As reported in many studies, the expression of FOXA1 was increased in various types of cancers, including urothelial carcinoma,3 colorectal cancer,4 prostate cancer,5 and glioma.6 It was confirmed that FOXA1 regulated the expression of lots of carcinogenesis-related genes,25–27 including HSP72,28 BCL2,29 HOXB13,30 UGT2B15,31 UGT2B17.32 In our study, we found a significantly higher expression of FOXA1 in HCC tissues than that in adjacent non-tumor tissues. Furthermore, the association analysis in clinical indicated that high expression of FOXA1 was dominantly correlated with high HBV level, large tumor size, high venous infiltration, high Edmondson‑Steiner grading, and advanced tumor-node-metastasis tumor stage. The difference in prognostic of FOXA1 in human malignancies stimulates us to explore the biological functions and the internal mechanisms. Firstly, gain- and loss-of-function experiments were performed to evaluate the biological functions of FOXA1 and the results demonstrated that FOXA1 exerted a vital catalytic role in HCC cell growth by inducing cell proliferation and suppressing apoptosis. As FOXA1 was a transcriptional factor, we supposed that FOXA1 exerted its biological functions via regulating its target genes. Fortunately, we found that AGR2, upregulated in liver cancer cells,13 was a direct target gene of FOXA1. Importantly, downregulation of FOXA1 resulted in decreased cell proliferation and increased apoptosis, and upregulation of AGR2 in FOXA1-downregulating Hep3B cells recovered cell proliferation and anti-apoptosis ability. Altogether, our results suggest that AGR2 is a downstream target of FOXA1, which may induce cell proliferation and suppress apoptosis by regulating AGR2 expression in HCC.

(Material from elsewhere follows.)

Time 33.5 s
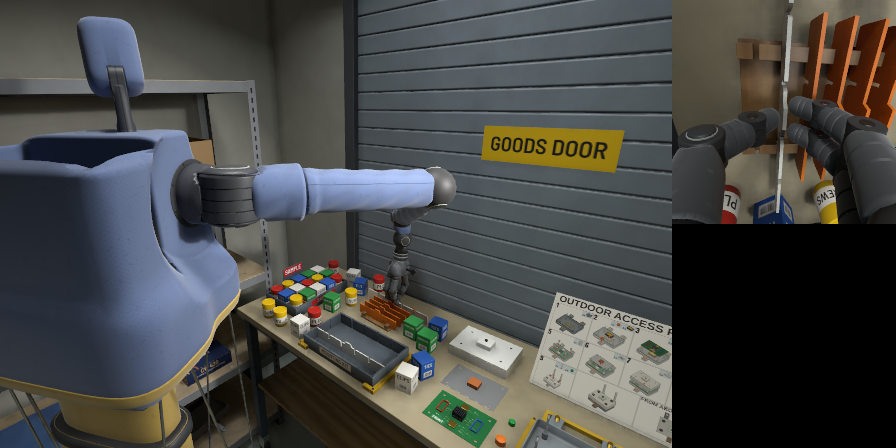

To further investigate our study on FOXA1, we explored the cause for the overexpression of FOXA1 in HCC. Because of the key roles of miRNAs in the initiation and progression of human cancers through targeting oncogenes, we focused on the potential miRNA targeting FOXA1. It was reported that FOXA1 was a direct target of miR-212-3p.19,24 In our study, the upregulation of miR-212-3p significantly reduced the expression of FOXA1 in Hep3B cells, whereas the downregulation of miR-212-3p increased the expression of FOXA1 in HepG2 cells. The luciferase reporter further demonstrated that miR-212-3p could interact with FOXA1 3ʹ-UTR but not mutant 3ʹ-UTR.

Conclusion

We found that FOXA1 is highly expressed in HCC tissues. The high expression of FOXA1 is correlated with poor prognostic features and reduced survival of HCC patients. It was demonstrated that FOXA1 may function in cell proliferation and apoptosis by regulating AGR2 expression, and that FOXA1 is regulated by miRNA-212-3p.

In Conclusion, we found a purported mechanism of miR-212-3p/FOXA1/AGR2 axes in HCC proliferation and apoptosis, suggesting a promising prognostic biomarker for HCC patients.